Evaluation of proteinuria in children
- Olivia Gillion Boyer, MD, PhD
Olivia Gillion Boyer, MD, PhD
- Associate Professor of Pediatrics
- Pediatric Nephrology, Imagine Institute, Paris-Descartes University, Hôpital Necker - Enfants Malades, Paris, France
- Section Editors
- Patrick Niaudet, MD
Patrick Niaudet, MD
- Section Editor — Pediatric Nephrology
- Professor of Pediatrics
- Hôpital Necker-Enfants Malades, Paris, France
- Jan E Drutz, MD
Jan E Drutz, MD
- Section Editor — General Pediatrics
- Professor of Pediatrics
- Baylor College of Medicine
Proteinuria as a marker of renal disease has been well established. The dilemma that faces the primary care clinician is to differentiate the child with transient or other benign forms of proteinuria from the child with proteinuria from renal disease.
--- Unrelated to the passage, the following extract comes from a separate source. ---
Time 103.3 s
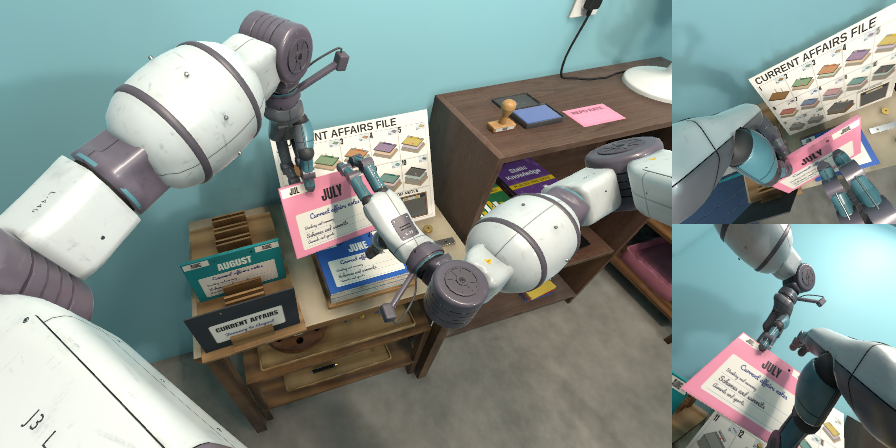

An overview of the evaluation of proteinuria in children will be presented here. Some related issues, including the mechanisms of proteinuria, are discussed in more detail elsewhere. (See "Assessment of urinary protein excretion and evaluation of isolated non-nephrotic proteinuria in adults".)
PATHOPHYSIOLOGY AND CLASSIFICATION
Normal protein excretion — Urinary protein excretion in the normal child is less than 100 mg/m2 per day or a total of 150 mg per day. In neonates, normal urinary protein excretion is higher, up to 300 mg/m2, because of reduced reabsorption of filtered proteins.
Approximately one-half of normal protein excretion consists of proteins secreted by tubular epithelium, mostly Tamm-Horsfall protein (uromodulin). The other half consists of plasma proteins including albumin, which accounts for approximately 40 percent of the total urinary protein, and low molecular weight (LMW) proteins, such as beta-2 microglobulin and amino acids.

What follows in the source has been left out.